The titanium tetrachloride (TiCl.sub.4) gas and the hydrogen
(H.sub.2) gas may be supplied into the chamber 110 with a flow rate
ratio of approximately 1:300 to approximately 1:400. In an example
embodiment of the present invention, the titanium tetrachloride
(TiCl.sub.4) gas and the hydrogen (H.sub.2) gas may be supplied
into the chamber 110 with a flow rate ratio of approximately 1:330
to approximately 1:340. The titanium tetrachloride (TiCl.sub.4) gas
may react with the hydrogen (H.sub.2) gas in the plasma region to
form a titanium (Ti) layer on the wafer (W).
[0125] In an example embodiment of the present invention, the
source gas may be supplied into the chamber 110 at the same time
the third gas is supplied into the chamber 110. In another example
embodiment of the present invention, the source gas may be supplied
into the chamber 110 at the same time the fourth gas is supplied
into the chamber 110.
[0126] At S240, a gas including nitrogen is supplied into the
chamber 110 in which the plasma region may be uniformly maintained.
The layer deposited on the wafer (W) may be nitrided using the gas
including nitrogen.
[0127] For example, the second gas source 150 supplies hydrogen gas
and ammonia gas into the chamber 110. The hydrogen gas and the
ammonia gas may be supplied into the chamber 110 with a flow rate
ratio of approximately 1.0:1.5 to approximately 1.0:1.8. In an
example embodiment of the present invention, the hydrogen gas and
the ammonia gas may be supplied into the chamber 110 with a flow
rate ratio of approximately 1.0:1.8 to approximately 1:2. A surface
of the titanium layer formed on the wafer (W) may be converted to a
titanium nitride layer. Therefore, a double layer including the
titanium layer and the titanium nitride layer is formed on the
wafer (W).
[0128] According to example embodiments of the present invention,
after the plasma region is formed using the third gas having a
relatively lower ionization energy than the fourth gas, the plasma
region may be uniformly maintained using the fourth gas, which has
a relatively higher mobility than the third gas. Therefore, damage
to the wafer (W) caused by plasma in the formation of the plasma
region may be reduced; thus, the wafer (W) may be spared the damage
caused by the plasma, because most of the damage to the wafer (W)
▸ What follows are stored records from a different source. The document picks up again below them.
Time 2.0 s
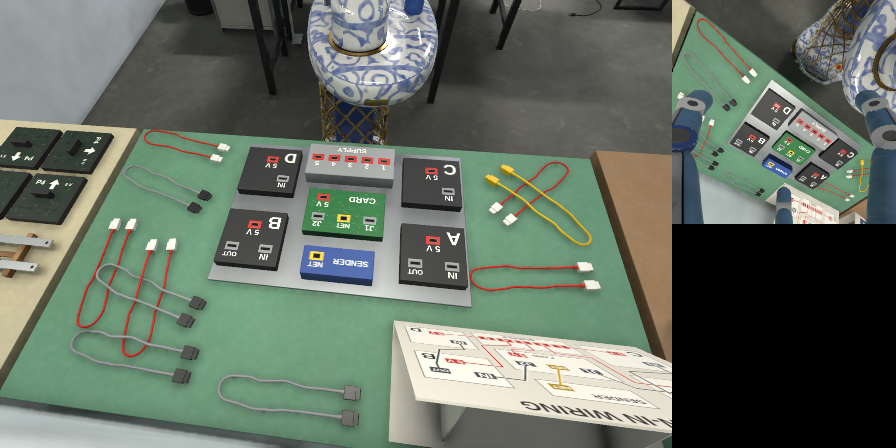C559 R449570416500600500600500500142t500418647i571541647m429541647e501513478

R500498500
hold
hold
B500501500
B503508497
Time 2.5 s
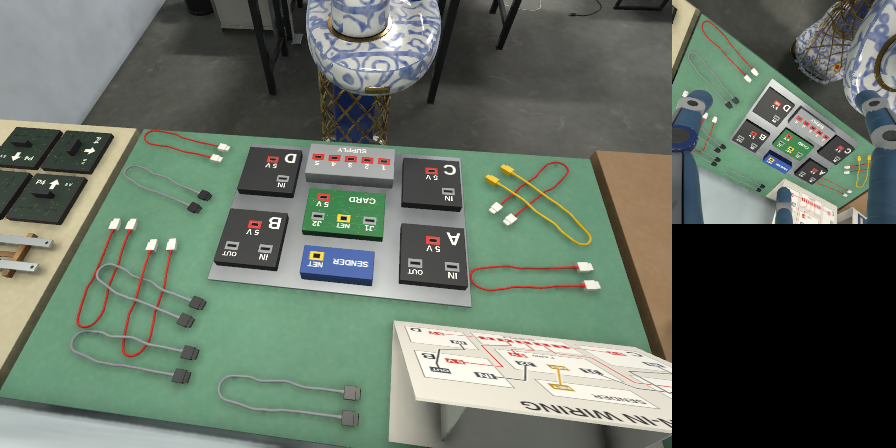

by plasma is caused in the formation of the plasma region.
[0129] Hereinafter, a method of forming the double layer including
the titanium layer and the titanium nitride layer using the
above-described method of forming plasma will be illustrated.
[0130] FIGS. 4 and 5 are cross-sectional views illustrating
processing for a method of forming a double layer comprising
titanium and titanium nitride.
[0131] Referring to FIG. 4, an insulating interlayer (not shown)
may be formed on a semiconductor substrate 200 and may be patterned
by a photolithography process to thereby form an insulating
interlayer pattern 210 having an opening 220 through which a
surface of the semiconductor substrate 200 is partially
exposed.
[0132] The opening 220 may be provided for an electrical connection
between the substrate 200 and a conductive structure (not shown) on
or over the substrate 200. For example, a plug for electrically
connecting the substrate 200 to a bit line (not shown) or a lower
electrode (not shown) may be formed in the opening 220.
[0133] Referring to FIG. 5, a double layer 230 including a titanium
layer and a titanium nitride layer may be formed by performing the
following processes.
[0134] A plasma region may be formed by supplying a first gas
including argon onto a surface of the insulating interlayer pattern
210, a sidewall of the opening 220, and a lower face of the opening
220 at a first flow rate. The plasma region may be maintained by
supplying a gas including helium at a second flow rate. In an
example embodiment of the present invention, the gas including
helium may be a mixture gas of argon and helium, and the second
flow rate may be higher than the first flow rate. A titanium
tetrachloride layer may be formed by supplying a source gas such as
titanium tetrachloride (TiCl.sub.4) gas and hydrogen (H.sub.2) gas.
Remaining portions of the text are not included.